DS4: How do I validate a model?

 

 

The short version:

 

  1. Refer to the DOME recommendations, especially the section around Data and Evaluation. This is true for any community-accepted standard around ML (DOME is specifically designed for ML in Supervised Learning in Biology)

  2. Based on objective metrics, and the overall reporting of the ML process, quickly fail models that fail either quantitative or qualitative threshold. A deceptive model is worse than a bad one

  3. Connect to regulatory frameworks that are in place (and aim to assess/validate ML processes)

 

 

 

 

A longer version (adapted from the DOME recommendations text)

 

State-of-the-art ML models are often capable of memorizing all the variation in training data. Such models when evaluated on data that they were exposed to during training would create the illusion of mastering the task at hand. However, when tested on an independent set of data (termed a test or validation set), the performance would seem less impressive, suggesting low generalization power of the model. To tackle this problem, initial data should be divided randomly into non-overlapping parts. The simplest approach is to have independent training and testing sets (and possibly a third validation set). Alternatively, the cross-validation or bootstrapping techniques that choose a new training/testing split multiple times from the available data are often considered a preferred solution

 

There are two types of evaluation scenarios in biological research. The first is the experimental validation of the predictions made by the ML model in the laboratory. This is highly desirable but beyond the scope of many ML studies. The second is a computational assessment of the model performance using established metrics. The following deals with the latter. There are a few possible risks in computational evaluation.

 

To start with performance metrics—that is, the quantifiable indicators of a model’s ability to solve the given task—there are dozens of metrics available for assessing different ML classification and regression problems. The plethora of options available, combined with the domain-specific expertise that might be required to select the appropriate metrics, can lead to the selection of inadequate performance measures. Often, there are critical assessment communities advocating certain performance metrics for biological ML models—for example, Critical Assessment of Protein Function Annotation (CAFA) and Critical Assessment of Genome Interpretation (CAGI)—and we recommend that a new algorithm should use metrics from the literature and community-promulgated critical assessments.

 

In the absence of literature, the following metrics are usually good indicators:

  • Classification metrics: For binary classification, true positives (tp), false positives (fp), false negatives (fn) and true negatives (tn) together form the confusion matrix. As all classification measures can be calculated from combinations of these four basic values, the confusion matrix should be provided as a core metric. Several measures and plots should be used to evaluate the ML methods. However, these metrics need to be adapted if we go towards a multi-class problem.

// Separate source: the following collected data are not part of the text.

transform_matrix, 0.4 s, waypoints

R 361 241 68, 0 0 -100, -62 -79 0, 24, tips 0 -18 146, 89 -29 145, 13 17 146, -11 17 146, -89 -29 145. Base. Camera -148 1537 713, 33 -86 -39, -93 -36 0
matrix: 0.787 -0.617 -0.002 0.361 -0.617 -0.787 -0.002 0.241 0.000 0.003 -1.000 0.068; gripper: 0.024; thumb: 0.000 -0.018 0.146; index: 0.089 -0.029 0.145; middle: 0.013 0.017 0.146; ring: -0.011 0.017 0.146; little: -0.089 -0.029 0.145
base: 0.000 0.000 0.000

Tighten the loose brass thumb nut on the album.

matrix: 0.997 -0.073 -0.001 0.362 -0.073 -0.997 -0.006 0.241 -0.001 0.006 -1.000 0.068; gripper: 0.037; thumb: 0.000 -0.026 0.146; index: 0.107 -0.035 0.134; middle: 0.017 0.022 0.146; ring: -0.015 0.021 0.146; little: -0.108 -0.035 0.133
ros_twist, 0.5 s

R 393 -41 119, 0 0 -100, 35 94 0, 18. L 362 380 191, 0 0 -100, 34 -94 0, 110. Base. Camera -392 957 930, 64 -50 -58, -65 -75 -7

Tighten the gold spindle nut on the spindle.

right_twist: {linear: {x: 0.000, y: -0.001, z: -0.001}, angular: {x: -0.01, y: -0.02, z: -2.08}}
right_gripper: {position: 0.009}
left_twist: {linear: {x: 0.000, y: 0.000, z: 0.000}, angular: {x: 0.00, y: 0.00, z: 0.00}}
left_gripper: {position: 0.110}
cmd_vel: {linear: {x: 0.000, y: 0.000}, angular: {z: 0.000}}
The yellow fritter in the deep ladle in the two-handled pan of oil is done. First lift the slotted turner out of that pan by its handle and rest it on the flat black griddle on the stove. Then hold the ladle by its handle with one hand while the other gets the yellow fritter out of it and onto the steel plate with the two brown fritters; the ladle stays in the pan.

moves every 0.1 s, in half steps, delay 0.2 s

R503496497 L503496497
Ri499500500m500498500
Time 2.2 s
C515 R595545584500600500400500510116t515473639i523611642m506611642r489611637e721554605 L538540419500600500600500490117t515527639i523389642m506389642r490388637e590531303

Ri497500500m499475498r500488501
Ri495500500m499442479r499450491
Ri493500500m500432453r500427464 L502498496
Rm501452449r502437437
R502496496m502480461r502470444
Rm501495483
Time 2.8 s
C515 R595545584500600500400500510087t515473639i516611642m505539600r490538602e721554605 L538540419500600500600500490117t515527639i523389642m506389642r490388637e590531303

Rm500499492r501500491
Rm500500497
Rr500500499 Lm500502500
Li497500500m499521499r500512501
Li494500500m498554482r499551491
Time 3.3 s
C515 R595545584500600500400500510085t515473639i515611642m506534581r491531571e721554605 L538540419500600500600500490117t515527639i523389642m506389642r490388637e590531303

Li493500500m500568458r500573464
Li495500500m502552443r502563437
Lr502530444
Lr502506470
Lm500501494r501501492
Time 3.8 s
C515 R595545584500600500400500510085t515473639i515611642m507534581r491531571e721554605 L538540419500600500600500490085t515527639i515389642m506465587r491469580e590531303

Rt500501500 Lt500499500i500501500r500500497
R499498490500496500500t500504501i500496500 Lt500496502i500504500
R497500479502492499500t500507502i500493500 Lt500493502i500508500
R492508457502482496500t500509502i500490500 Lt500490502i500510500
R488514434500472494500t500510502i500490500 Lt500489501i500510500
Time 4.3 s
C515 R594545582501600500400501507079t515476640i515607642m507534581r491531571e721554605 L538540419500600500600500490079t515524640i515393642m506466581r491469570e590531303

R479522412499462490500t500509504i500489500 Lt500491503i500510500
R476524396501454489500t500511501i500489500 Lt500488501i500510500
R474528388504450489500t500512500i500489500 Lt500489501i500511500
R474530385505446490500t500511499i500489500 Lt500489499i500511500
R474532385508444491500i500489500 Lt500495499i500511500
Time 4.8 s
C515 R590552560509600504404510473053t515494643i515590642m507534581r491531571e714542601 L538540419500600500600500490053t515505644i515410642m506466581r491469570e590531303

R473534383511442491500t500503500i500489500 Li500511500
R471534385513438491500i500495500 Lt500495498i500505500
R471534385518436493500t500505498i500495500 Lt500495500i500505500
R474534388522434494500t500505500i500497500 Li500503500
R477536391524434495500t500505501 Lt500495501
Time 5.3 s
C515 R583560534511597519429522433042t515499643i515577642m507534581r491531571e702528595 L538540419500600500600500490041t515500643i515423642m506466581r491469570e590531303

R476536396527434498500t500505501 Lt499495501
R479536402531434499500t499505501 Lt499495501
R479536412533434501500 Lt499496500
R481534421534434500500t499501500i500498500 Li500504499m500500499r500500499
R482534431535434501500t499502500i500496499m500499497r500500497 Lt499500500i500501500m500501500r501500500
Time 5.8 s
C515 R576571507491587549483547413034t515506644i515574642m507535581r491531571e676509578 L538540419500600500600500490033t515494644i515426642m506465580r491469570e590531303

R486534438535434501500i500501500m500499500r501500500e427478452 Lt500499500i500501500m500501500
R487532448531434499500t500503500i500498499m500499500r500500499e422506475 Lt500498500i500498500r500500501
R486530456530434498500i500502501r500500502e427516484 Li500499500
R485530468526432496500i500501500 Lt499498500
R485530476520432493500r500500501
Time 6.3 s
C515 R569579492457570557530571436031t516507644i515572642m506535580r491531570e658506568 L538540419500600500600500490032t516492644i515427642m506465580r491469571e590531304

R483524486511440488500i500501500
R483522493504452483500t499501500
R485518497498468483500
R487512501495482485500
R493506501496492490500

  • Regression metrics: ML regression attempts to produce predicted values (p) matching experimental values (y). Metrics attempt to capture the difference in various ways. Alternatively, a plot can provide a visual way to represent the differences. It is advisable to report all these measures in any ML work. ROC, receiver operating characteristic; AUC, area under the ROC curve; RMSE, root mean squared error; MAE, mean absolute error.

 

Once performance metrics are decided, methods published in the same biological domain must be cross-compared using appropriate statistical tests (for example, Student’s t-test) and confidence intervals. Then, to prevent the release of ML methods that appear sophisticated but perform no better than simpler algorithms, baselines should be compared to the ‘sophisticated’ method and proven to be statistically inferior (for example, as in comparison of shallow vs. deep neural networks).